Was het omdat de Moedermaagd een blote borst toonde? Of omdat Maria een
allochtone vrouw was? Of vooral omdat een verheven beeld van aseksuele
zuiverheid door de kleurenfoto plots opdringerig realistisch en hedendaags
werd? Daaraan moest ik denken bij het lezen van David Nolens' roman Stilte en melk voor iedereen. Het
vrouwelijke hoofdpersonage Sarah heeft veel weg van een geseculariseerde Maria,
een toevluchtsoord en schuilplek voor de talrijke mannen die aan haar borst
komen liggen: de jonge vader, de politicus, de hoofdredacteur, de koning, de
zwartzak, de kardinaal, de popmuzikant, de president. En de schrijver David Nolens
speelt in Stilte en melk voor iedereen
- een roman zoals er maar één in de tien jaar wordt geschreven - een hoog spel
met werkelijkheid en verbeelding.
Vier motto's gaan de roman vooraf. Twee citaten van Witold
Gombrowicz over de eeuwige onrijpheid van de mens en het masker dat hij opzet
in de omgang met anderen. Een van de Franse psychiater François Tosquelles over
de wezenlijke waanzin van de mens en het belang van hoe die waanzin wordt
verzorgd. En ten slotte een citaat van 'de psychiater', een van de personages,
die, zoals later zal blijken, het hele verhaal heeft verteld: "Bijna alles
wat in dit verhaal aan bod kwam, is fictief. En wat wel op feiten berust, werd
gefictionaliseerd. Met als resultaat dat fictie en non-fictie op elkaar lijken
en elkaar zelfs voortbrengen, zoals dat in het leven het geval is." Dat
heeft iets duizelingwekkends, als de tekening van M.C. Escher waarop we een
hand zichzelf zien tekenen.
Het uitgangspunt van
het verhaal is een koppel met problemen: de man noemt zijn vrouw hysterisch,
zij noemt hem depressief, slachtoffer van dwanggedachten en nog net niet
impotent. Feit is dat hij niet meer bij haar naar binnen komt. In korte
taferelen van telkens een paar bladzijden, onderbroken door twee witregels
waartussen het woord '[stilte]' staat, doet de vrouw haar relaas uit de doeken,
het verhaal vooral van haar eigen reactie op de 'ziekte' van haar man.

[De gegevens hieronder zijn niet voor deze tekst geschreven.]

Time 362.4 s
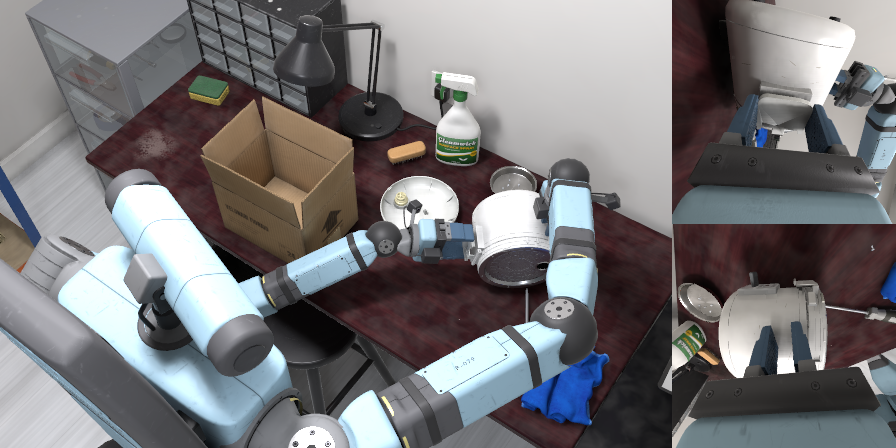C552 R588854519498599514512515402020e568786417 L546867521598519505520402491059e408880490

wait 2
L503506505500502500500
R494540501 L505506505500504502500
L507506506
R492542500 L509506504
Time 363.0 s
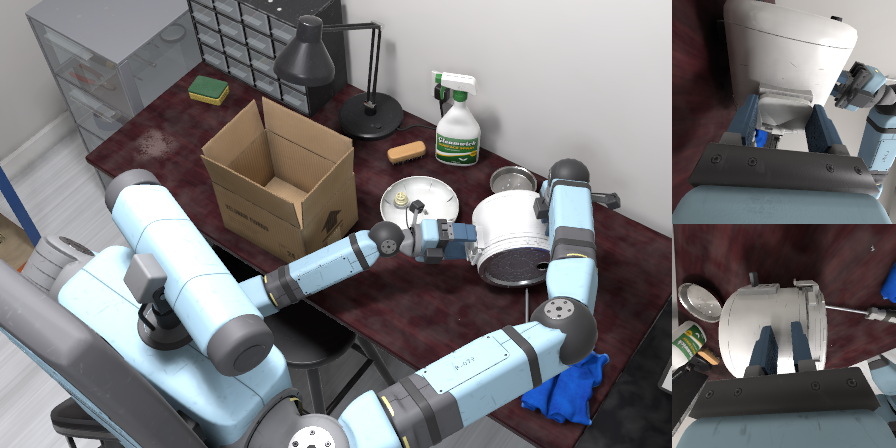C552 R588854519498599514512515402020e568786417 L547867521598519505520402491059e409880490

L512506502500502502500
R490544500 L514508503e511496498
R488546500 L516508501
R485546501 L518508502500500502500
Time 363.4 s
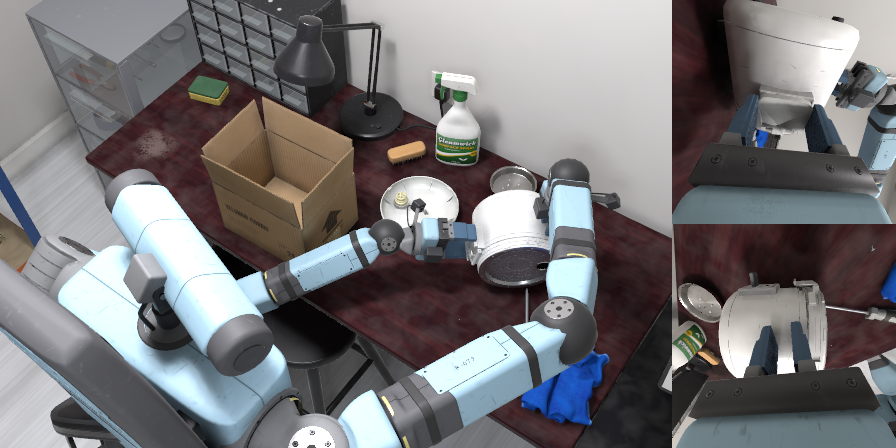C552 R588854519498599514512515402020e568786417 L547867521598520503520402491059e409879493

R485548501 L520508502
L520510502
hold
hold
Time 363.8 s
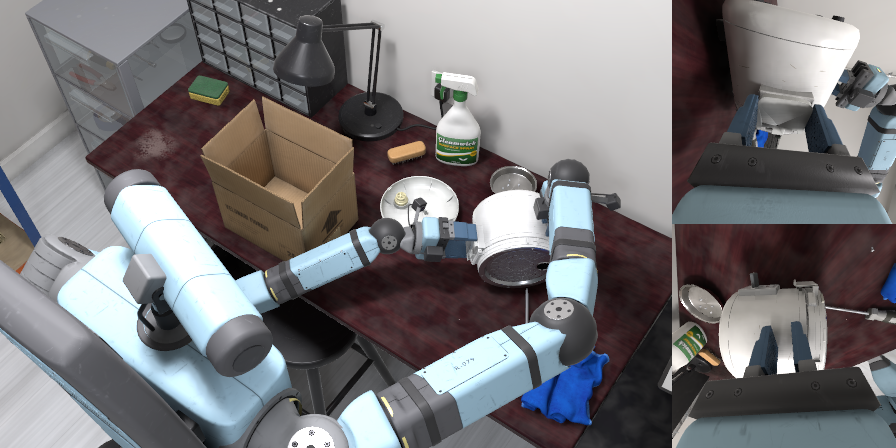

"Waar waan en werkelijkheid elkaar kruisen, schuiven het huis geluk en het
huis ellende in elkaar, zodat het nooit duidelijk is in welke kamer ik me
bevind." Door het verlangen van haar man van haar borsten te kunnen
drinken, is zij melk beginnen te produceren. Terwijl hij, een ingenieur die
werkt voor een controlescherm bij BASF, blijft steken, geen werkelijk contact
meer heeft met de werkelijkheid en ondanks zijn absolute geheugen ten prooi
valt aan een manco, wordt zij een "communicerend vat. Was het niet altijd
mijn verlangen om vloeibaar te worden, de scherpe kantjes af te vijlen, liefde
te worden, het geschenk van mijn natuur weg te schenken?" Ze geeft de
borst aan een vreemd gezin, maar ook aan prominenten en randfiguren uit de
samenleving. Aan de president die lijdt onder de opgave uit de leegte een
wereld te scheppen, de koning die het sinds hij de troon besteeg droef te moede
is, het extreem rechtse boegbeeld dat Vlaanderen opnieuw een oude identiteit
wil geven, de Antwerpse popmuzikant op zoek naar geloofwaardigheid die zichzelf
de zelfkant toedicht, de hoofdredacteur die zijn ziel heeft verkocht aan de
aandeelhouders, de kardinaal die niet meer gelooft, behalve dan in de
feitelijke hiërarchie van zijn ambt, de jonge moeder die een muziekcarrière
ambieert. De psychiater, die haar waanbeeld wil bestrijden dat de voltallige
stoet der mensheid aan haar borst voorbijtrekt, verwijt zij dat hij het gesprek
niet aangaat, dat hij haar man volpropt met Seroxat zonder zich te bekommeren
om de eenheid van lichaam en geest.
Hun relatieproblemen
weerspiegelen de toestand van de wereld. "De westerse wereld is een donut.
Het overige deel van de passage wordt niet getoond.